President Trump, Tosh said, needs to stop listening to Jeff Sessions, his aggressively anti-choice nominee for Attorney General, and Georgia Representative Tom Price, who believes life begins at conception and is Trump’s nominee for Secretary of Health and Human Services. Instead, she said, Trump should listen to the seven out of ten people who support Planned Parenthood, the one in every three American women who’ve had abortions, and the 48 percent of Trump supporters who also support Planned Parenthood. “We are watching and we will not stand idly by while all our rights are taken away,” declared Tosh. She then led the crowd in a spirited chant. “What do we want?” she’d ask. “Women’s rights!” they’d call back. “When do we want them?” she’d ask. “One hundred years ago!” they’d answer.

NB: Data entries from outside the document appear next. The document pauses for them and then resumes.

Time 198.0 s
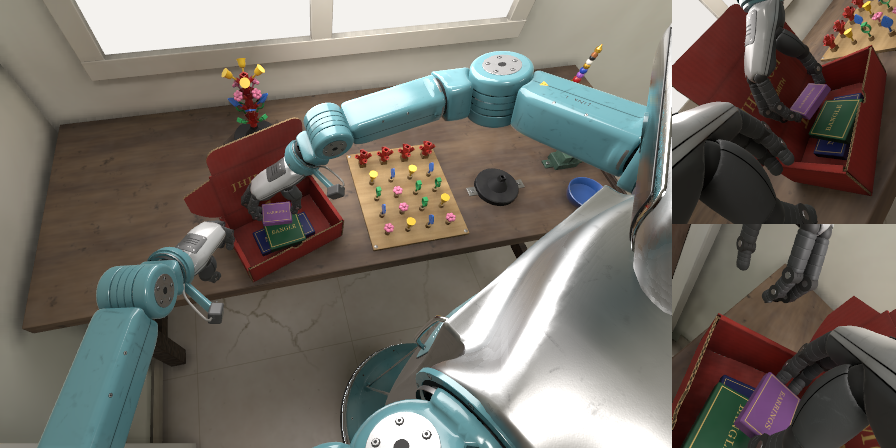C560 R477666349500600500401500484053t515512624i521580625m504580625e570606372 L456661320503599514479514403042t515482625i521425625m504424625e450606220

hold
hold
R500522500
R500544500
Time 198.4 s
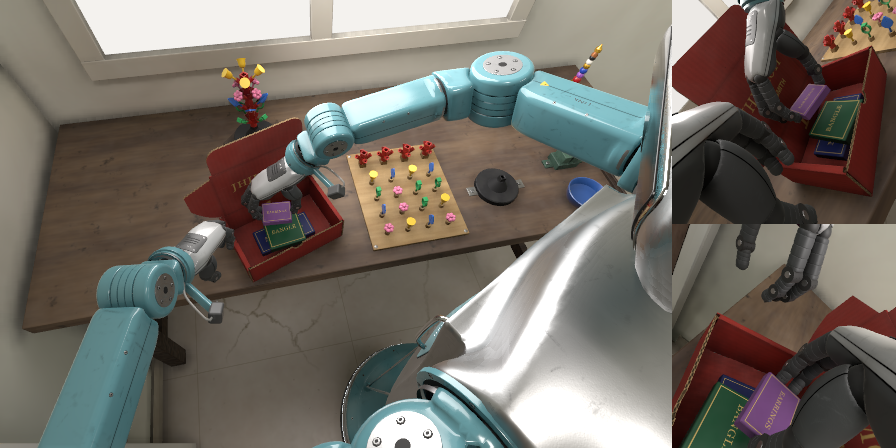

Organizing for Santa Barbara started almost as an afterthought about ten days ago. At that time, many Santa Barbara activists were planning on travelling to Los Angeles for the march there that ultimately drew more than 500,000. But for older residents disenchanted by the prospect of Trump’s presidency, the trek to Los Angeles — and the fight through traffic getting there entailed — was prohibitive. For younger people with kids, the same.

Beverly Holley

Michal Lynch, a 30-year resident of Santa Barbara, took it upon herself to get the ball rolling for a local march. “If we cobbled 50 people together to take a stroll down State Street,” she recalled, “at least we’d be making a statement.” Lynch said she’d never tried anything like this before. She praised city police for working with her. “It was the easiest thing in the world.” She praised others in the activist community, who quickly responded to her calls for help. “Now look at what you did!” she exclaimed to the crowd.